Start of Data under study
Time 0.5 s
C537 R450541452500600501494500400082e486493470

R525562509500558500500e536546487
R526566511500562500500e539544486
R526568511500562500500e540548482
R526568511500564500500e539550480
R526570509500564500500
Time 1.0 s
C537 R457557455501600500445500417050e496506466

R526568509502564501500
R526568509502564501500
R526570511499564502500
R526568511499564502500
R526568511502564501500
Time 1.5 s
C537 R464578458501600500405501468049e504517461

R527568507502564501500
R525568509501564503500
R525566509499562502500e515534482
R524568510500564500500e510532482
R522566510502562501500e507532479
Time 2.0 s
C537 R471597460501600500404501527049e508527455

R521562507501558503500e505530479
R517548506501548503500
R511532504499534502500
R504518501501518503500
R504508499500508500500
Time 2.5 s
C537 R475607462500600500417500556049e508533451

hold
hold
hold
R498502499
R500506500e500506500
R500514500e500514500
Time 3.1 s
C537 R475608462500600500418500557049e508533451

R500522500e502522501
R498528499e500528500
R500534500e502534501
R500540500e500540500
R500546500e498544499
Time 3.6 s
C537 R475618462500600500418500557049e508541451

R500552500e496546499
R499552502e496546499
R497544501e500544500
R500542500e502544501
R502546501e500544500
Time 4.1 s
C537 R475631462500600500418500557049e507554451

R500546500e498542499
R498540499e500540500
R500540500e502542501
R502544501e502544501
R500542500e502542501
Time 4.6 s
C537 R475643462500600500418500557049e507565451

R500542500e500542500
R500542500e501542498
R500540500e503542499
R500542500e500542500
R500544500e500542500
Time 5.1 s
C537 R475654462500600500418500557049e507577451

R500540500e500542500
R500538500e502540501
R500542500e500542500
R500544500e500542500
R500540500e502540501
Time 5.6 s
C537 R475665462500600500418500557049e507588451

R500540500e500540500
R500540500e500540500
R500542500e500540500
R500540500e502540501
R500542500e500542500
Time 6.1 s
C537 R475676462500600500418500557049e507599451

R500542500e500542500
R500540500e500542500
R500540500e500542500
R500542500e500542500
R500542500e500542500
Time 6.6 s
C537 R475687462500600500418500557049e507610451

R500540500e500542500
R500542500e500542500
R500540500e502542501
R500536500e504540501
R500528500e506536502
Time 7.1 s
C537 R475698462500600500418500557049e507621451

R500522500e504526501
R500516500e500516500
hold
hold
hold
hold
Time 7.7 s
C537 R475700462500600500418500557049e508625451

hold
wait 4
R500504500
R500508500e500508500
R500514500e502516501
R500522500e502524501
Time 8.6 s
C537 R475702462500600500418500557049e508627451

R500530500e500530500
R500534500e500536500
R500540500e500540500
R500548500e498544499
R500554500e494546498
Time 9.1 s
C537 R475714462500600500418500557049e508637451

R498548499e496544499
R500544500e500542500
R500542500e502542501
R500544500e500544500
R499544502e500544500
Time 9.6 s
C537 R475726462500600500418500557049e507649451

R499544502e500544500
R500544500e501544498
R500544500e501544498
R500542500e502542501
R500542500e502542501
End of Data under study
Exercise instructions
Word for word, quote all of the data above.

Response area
Time 0.5 s
C537 R450541452500600501494500400082e486493470

R525562509500558500500e536546487
R526566511500562500500e539544486
R526568511500562500500e540548482
R526568511500564500500e539550480
R526570509500564500500
Time 1.0 s
C537 R457557455501600500445500417050e496506466

R526568509502564501500
R526568509502564501500
R526570511499564502500
R526568511499564502500
R526568511502564501500
Time 1.5 s
C537 R464578458501600500405501468049e504517461

R527568507502564501500
R525568509501564503500
R525566509499562502500e515534482
R524568510500564500500e510532482
R522566510502562501500e507532479
Time 2.0 s
C537 R471597460501600500404501527049e508527455

R521562507501558503500e505530479
R517548506501548503500
R511532504499534502500
R504518501501518503500
R504508499500508500500
Time 2.5 s
C537 R475607462500600500417500556049e508533451

hold
hold
hold
R498502499
R500506500e500506500
R500514500e500514500
Time 3.1 s
C537 R475608462500600500418500557049e508533451

R500522500e502522501
R498528499e500528500
R500534500e502534501
R500540500e500540500
R500546500e498544499
Time 3.6 s
C537 R475618462500600500418500557049e508541451

R500552500e496546499
R499552502e496546499
R497544501e500544500
R500542500e502544501
R502546501e500544500
Time 4.1 s
C537 R475631462500600500418500557049e507554451

R500546500e498542499
R498540499e500540500
R500540500e502542501
R502544501e502544501
R500542500e502542501
Time 4.6 s
C537 R475643462500600500418500557049e507565451

R500542500e500542500
R500542500e501542498
R500540500e503542499
R500542500e500542500
R500544500e500542500
Time 5.1 s
C537 R475654462500600500418500557049e507577451

R500540500e500542500
R500538500e502540501
R500542500e500542500
R500544500e500542500
R500540500e502540501
Time 5.6 s
C537 R475665462500600500418500557049e507588451

R500540500e500540500
R500540500e500540500
R500542500e500540500
R500540500e502540501
R500542500e500542500
Time 6.1 s
C537 R475676462500600500418500557049e507599451

R500542500e500542500
R500540500e500542500
R500540500e500542500
R500542500e500542500
R500542500e500542500
Time 6.6 s
C537 R475687462500600500418500557049e507610451

R500540500e500542500
R500542500e500542500
R500540500e502542501
R500536500e504540501
R500528500e506536502
Time 7.1 s
C537 R475698462500600500418500557049e507621451

R500522500e504526501
R500516500e500516500
hold
hold
hold
hold
Time 7.7 s
C537 R475700462500600500418500557049e508625451

hold
wait 4
R500504500
R500508500e500508500
R500514500e502516501
R500522500e502524501
Time 8.6 s
C537 R475702462500600500418500557049e508627451

R500530500e500530500
R500534500e500536500
R500540500e500540500
R500548500e498544499
R500554500e494546498
Time 9.1 s
C537 R475714462500600500418500557049e508637451

R498548499e496544499
R500544500e500542500
R500542500e502542501
R500544500e500544500
R499544502e500544500
Time 9.6 s
C537 R475726462500600500418500557049e507649451

R499544502e500544500
R500544500e501544498
R500544500e501544498
R500542500e502542501
R500542500e502542501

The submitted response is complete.